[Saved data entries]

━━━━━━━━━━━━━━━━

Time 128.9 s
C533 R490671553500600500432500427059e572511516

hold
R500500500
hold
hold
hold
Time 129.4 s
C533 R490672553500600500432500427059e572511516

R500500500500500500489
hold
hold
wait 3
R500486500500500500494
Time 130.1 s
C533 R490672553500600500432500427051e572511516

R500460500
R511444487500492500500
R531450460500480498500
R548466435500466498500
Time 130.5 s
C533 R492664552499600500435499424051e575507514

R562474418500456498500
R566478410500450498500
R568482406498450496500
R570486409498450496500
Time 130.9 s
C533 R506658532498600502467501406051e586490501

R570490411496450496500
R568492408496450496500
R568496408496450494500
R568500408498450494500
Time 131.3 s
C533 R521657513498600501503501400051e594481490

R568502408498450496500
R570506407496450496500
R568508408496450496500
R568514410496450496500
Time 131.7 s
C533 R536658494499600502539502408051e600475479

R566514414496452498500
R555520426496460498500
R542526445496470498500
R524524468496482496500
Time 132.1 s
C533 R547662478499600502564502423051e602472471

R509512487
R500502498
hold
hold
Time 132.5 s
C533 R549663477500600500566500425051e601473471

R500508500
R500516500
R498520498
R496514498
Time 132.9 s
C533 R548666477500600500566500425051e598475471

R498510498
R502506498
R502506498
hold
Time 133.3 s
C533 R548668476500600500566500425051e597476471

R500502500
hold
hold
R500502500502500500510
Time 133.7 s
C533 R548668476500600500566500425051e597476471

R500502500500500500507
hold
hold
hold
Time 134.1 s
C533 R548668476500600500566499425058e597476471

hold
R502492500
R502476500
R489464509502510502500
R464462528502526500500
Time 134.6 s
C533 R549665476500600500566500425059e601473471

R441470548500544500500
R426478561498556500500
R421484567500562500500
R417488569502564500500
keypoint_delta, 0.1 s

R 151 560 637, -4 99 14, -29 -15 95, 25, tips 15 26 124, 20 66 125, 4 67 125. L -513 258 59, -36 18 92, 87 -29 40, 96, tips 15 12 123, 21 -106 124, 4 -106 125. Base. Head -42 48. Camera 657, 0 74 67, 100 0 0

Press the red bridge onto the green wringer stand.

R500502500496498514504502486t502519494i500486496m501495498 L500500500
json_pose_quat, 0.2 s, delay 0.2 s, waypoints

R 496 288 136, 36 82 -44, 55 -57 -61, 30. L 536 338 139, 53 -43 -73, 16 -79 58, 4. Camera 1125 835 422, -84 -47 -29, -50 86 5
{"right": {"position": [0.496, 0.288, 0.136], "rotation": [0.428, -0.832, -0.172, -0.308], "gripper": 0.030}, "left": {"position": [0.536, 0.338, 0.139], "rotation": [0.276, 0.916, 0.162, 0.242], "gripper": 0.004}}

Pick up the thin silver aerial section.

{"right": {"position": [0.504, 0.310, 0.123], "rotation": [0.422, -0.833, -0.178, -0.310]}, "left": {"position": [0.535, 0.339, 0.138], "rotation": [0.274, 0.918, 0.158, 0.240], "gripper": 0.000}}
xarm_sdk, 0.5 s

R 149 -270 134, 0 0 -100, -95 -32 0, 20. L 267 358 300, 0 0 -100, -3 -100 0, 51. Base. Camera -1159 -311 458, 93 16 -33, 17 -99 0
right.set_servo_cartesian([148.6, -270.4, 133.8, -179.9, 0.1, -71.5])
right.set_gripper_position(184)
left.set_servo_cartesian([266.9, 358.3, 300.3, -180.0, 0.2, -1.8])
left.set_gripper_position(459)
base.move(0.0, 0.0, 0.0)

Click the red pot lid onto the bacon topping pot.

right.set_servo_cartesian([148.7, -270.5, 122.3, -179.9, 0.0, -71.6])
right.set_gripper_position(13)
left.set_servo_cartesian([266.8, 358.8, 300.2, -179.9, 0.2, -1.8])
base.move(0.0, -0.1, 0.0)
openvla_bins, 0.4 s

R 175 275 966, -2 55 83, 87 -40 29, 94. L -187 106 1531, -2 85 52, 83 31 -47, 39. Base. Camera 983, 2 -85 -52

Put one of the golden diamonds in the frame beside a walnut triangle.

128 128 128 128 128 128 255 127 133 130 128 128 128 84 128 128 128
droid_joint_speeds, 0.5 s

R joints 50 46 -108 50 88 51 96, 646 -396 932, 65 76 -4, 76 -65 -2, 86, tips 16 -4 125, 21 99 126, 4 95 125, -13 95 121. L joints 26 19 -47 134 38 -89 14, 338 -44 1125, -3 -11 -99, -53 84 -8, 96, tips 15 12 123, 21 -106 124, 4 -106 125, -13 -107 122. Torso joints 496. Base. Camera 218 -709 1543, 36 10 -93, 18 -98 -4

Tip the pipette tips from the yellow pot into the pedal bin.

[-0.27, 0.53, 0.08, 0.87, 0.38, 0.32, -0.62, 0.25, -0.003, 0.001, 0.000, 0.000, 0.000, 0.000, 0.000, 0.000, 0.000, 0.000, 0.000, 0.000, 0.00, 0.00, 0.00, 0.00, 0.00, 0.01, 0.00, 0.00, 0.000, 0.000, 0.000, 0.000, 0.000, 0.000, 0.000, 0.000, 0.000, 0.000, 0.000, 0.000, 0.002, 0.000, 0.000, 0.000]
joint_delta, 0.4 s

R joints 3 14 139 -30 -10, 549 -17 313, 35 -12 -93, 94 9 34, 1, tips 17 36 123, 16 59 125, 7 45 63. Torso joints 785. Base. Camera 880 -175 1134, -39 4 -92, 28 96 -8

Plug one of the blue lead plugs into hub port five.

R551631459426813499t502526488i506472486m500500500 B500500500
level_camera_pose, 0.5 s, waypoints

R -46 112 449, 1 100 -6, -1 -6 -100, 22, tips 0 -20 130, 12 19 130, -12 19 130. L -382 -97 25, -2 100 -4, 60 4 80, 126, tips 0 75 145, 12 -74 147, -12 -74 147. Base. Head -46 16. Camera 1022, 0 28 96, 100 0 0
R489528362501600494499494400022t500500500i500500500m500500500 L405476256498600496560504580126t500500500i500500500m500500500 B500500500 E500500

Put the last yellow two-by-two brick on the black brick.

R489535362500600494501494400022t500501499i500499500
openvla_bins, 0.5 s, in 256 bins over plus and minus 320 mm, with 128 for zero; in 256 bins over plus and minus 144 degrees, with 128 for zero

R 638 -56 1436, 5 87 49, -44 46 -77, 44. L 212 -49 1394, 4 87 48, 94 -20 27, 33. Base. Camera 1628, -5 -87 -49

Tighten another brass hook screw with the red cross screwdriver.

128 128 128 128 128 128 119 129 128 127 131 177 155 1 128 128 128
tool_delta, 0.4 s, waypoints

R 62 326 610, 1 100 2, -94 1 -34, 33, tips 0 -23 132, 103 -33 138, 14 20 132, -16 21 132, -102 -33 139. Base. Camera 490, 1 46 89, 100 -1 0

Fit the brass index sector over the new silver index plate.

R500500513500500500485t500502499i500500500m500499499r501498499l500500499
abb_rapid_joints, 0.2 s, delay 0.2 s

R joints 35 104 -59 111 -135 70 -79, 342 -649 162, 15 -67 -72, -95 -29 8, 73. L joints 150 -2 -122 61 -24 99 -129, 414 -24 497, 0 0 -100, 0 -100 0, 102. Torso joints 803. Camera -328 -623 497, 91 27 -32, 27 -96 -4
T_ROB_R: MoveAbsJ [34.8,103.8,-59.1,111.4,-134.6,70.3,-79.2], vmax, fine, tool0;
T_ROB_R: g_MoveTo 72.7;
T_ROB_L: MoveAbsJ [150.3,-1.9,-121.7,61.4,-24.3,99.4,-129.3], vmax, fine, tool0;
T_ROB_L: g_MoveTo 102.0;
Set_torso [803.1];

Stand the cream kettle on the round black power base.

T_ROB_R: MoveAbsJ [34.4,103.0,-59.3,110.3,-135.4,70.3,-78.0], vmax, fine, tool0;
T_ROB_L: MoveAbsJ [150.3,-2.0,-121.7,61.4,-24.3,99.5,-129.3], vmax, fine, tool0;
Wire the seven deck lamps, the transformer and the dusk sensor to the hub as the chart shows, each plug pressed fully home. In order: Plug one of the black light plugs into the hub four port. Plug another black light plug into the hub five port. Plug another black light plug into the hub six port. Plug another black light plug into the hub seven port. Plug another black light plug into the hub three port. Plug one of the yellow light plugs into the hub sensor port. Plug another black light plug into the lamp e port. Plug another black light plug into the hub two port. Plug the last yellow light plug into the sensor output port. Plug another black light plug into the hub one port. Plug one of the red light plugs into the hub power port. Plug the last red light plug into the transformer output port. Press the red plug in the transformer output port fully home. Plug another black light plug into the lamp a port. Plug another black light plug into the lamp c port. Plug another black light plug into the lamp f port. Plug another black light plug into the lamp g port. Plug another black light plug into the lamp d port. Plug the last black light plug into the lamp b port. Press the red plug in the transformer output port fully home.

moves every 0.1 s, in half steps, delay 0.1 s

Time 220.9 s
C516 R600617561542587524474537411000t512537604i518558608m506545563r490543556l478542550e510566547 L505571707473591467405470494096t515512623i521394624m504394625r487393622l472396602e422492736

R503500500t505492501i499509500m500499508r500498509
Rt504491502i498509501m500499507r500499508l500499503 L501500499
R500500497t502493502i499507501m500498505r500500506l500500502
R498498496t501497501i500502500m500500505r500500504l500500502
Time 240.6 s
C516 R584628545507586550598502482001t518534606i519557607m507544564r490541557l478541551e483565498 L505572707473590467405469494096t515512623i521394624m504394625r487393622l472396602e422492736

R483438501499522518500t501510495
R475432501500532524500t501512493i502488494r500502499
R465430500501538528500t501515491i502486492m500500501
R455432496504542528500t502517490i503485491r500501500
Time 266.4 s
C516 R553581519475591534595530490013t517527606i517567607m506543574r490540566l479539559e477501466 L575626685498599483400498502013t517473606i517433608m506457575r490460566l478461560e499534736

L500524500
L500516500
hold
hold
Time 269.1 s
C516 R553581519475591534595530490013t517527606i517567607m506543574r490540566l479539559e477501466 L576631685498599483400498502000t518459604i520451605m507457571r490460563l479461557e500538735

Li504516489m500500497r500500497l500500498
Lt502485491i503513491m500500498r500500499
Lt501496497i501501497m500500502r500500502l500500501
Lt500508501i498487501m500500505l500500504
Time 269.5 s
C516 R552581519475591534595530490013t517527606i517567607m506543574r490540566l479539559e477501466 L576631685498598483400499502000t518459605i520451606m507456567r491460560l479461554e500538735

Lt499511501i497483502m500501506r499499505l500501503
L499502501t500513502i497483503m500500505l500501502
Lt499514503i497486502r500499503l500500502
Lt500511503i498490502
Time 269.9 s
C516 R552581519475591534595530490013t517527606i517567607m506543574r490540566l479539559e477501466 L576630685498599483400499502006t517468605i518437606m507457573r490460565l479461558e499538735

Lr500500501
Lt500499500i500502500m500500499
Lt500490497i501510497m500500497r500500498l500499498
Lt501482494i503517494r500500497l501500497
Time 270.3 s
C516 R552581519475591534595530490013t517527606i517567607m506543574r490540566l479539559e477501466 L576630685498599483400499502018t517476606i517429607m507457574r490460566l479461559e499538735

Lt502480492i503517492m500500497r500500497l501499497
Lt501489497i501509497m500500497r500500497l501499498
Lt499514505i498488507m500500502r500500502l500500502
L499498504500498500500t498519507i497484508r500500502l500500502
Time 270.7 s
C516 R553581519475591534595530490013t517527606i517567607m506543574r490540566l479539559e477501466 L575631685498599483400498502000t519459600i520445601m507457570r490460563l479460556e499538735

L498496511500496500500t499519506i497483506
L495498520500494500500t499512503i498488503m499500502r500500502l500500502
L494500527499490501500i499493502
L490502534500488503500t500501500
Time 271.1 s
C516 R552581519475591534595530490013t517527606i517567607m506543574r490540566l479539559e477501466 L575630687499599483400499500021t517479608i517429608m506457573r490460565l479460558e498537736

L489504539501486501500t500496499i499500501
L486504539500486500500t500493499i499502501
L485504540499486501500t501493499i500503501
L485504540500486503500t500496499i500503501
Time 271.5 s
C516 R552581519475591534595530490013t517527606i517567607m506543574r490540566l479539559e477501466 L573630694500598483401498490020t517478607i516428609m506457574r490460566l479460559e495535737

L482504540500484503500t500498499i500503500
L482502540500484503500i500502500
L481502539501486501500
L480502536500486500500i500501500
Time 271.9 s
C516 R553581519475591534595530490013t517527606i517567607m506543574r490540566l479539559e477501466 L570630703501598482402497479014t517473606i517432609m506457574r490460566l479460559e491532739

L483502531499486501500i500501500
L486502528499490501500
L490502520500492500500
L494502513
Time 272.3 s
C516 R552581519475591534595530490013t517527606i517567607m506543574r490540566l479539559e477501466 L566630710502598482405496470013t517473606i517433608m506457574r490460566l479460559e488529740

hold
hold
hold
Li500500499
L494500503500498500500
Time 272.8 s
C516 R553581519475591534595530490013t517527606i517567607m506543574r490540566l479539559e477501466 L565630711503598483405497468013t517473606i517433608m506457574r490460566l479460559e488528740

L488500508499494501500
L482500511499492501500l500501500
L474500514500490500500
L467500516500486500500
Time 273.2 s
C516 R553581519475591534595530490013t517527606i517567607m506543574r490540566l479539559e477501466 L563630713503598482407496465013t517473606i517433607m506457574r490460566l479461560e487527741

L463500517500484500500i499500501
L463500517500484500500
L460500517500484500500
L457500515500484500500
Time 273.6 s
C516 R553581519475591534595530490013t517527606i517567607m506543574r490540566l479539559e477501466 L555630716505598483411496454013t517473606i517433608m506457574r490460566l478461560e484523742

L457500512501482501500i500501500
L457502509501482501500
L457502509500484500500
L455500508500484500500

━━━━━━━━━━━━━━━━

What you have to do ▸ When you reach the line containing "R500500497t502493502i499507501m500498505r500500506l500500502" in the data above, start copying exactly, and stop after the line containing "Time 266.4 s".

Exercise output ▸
R500500497t502493502i499507501m500498505r500500506l500500502
R498498496t501497501i500502500m500500505r500500504l500500502
Time 240.6 s
C516 R584628545507586550598502482001t518534606i519557607m507544564r490541557l478541551e483565498 L505572707473590467405469494096t515512623i521394624m504394625r487393622l472396602e422492736

R483438501499522518500t501510495
R475432501500532524500t501512493i502488494r500502499
R465430500501538528500t501515491i502486492m500500501
R455432496504542528500t502517490i503485491r500501500
Time 266.4 s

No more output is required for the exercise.